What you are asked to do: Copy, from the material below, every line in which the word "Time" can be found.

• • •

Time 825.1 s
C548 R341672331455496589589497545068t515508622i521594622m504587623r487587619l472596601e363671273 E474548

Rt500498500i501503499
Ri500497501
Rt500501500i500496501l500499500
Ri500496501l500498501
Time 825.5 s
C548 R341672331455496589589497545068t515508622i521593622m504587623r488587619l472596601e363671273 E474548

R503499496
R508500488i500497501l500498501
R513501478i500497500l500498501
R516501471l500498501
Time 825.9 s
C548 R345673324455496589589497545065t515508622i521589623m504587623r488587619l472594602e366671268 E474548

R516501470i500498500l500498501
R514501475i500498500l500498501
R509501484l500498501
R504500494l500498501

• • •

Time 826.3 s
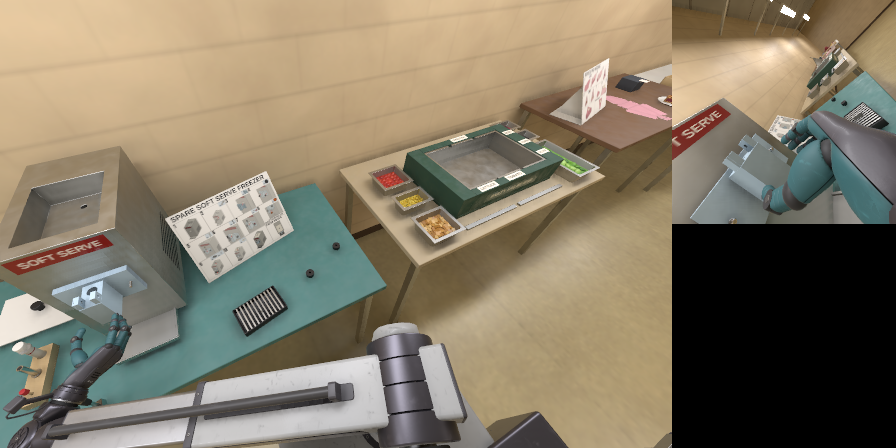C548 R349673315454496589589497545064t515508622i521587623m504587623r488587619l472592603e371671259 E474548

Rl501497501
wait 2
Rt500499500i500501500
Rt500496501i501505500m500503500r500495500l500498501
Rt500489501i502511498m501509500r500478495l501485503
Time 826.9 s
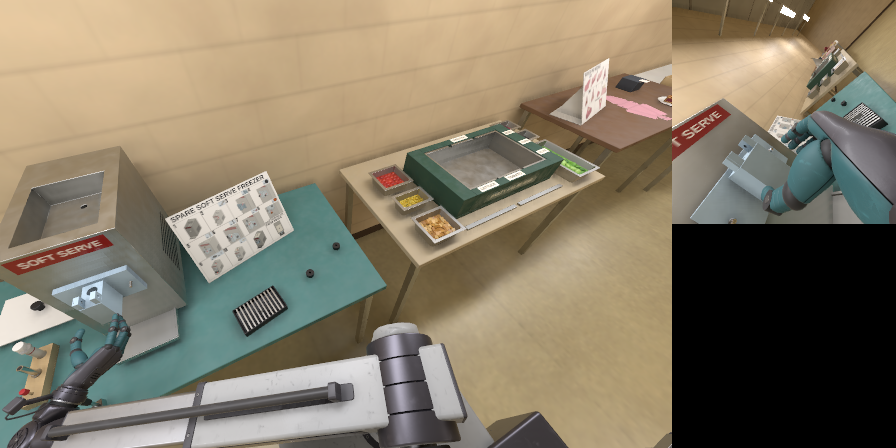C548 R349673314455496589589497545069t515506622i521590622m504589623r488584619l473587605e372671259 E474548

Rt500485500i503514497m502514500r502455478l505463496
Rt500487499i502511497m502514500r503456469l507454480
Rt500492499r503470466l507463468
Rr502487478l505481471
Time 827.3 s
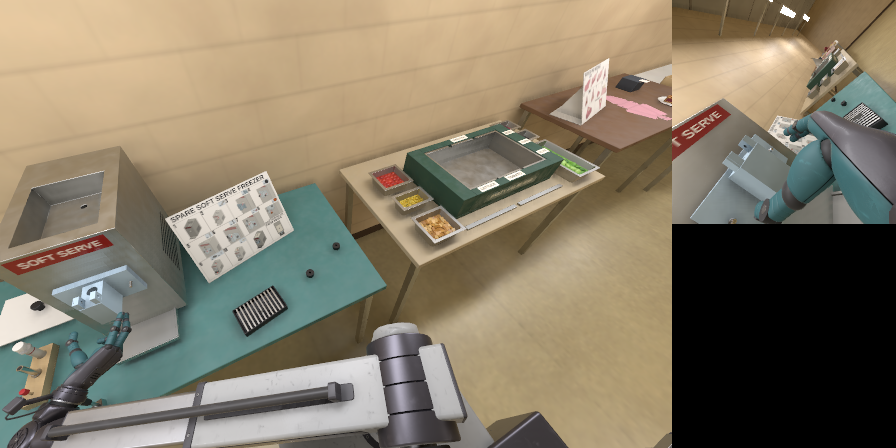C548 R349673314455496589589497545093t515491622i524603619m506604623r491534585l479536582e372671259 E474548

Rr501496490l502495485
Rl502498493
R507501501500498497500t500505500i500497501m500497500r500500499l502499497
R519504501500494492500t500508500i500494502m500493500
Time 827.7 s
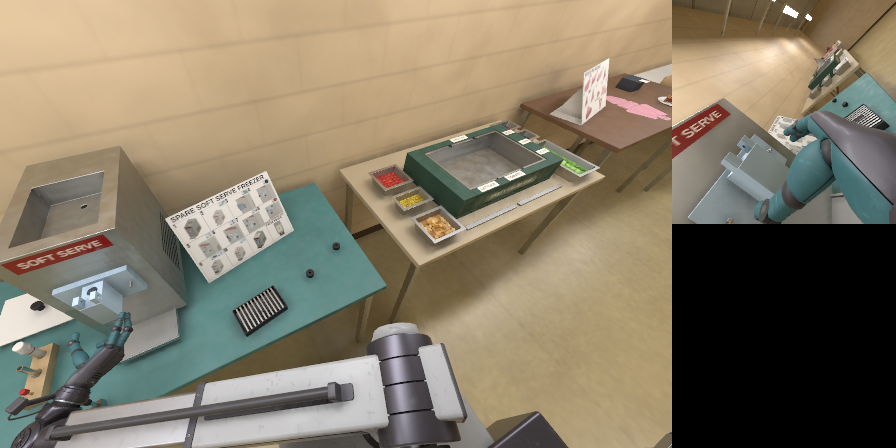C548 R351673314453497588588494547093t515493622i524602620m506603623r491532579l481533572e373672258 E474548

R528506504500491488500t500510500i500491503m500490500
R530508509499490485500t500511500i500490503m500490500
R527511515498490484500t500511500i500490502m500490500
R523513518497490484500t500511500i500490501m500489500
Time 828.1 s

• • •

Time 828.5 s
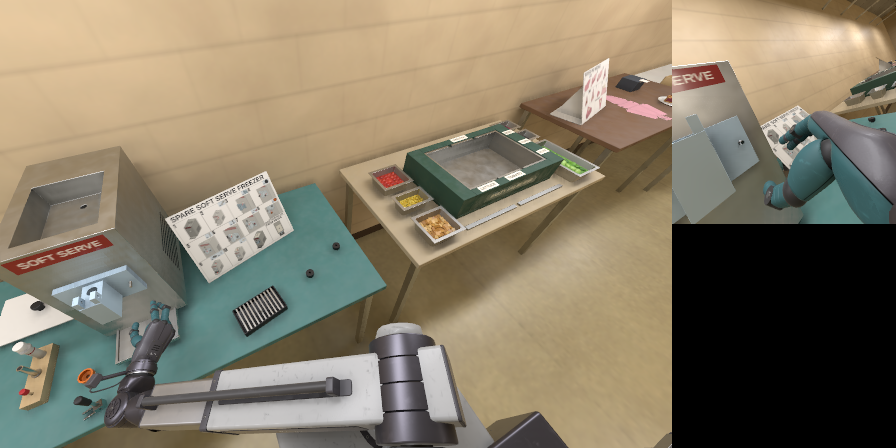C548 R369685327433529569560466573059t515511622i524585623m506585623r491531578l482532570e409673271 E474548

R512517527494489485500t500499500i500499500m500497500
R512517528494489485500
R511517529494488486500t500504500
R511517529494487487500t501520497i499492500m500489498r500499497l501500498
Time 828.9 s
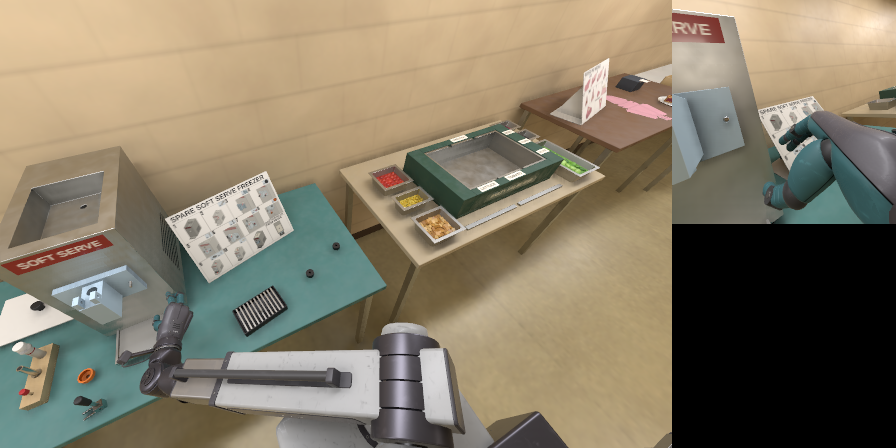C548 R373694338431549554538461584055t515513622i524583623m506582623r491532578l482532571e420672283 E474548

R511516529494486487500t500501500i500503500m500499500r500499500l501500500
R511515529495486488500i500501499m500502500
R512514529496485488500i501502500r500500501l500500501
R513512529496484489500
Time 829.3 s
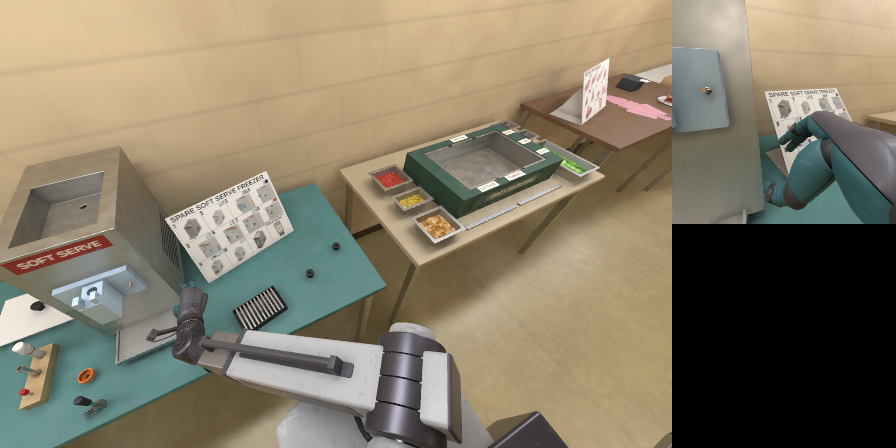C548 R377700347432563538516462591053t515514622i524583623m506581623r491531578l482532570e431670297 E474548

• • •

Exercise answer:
Time 825.1 s
Time 825.5 s
Time 825.9 s
Time 826.3 s
Time 826.9 s
Time 827.3 s
Time 827.7 s
Time 828.1 s
Time 828.5 s
Time 828.9 s
Time 829.3 s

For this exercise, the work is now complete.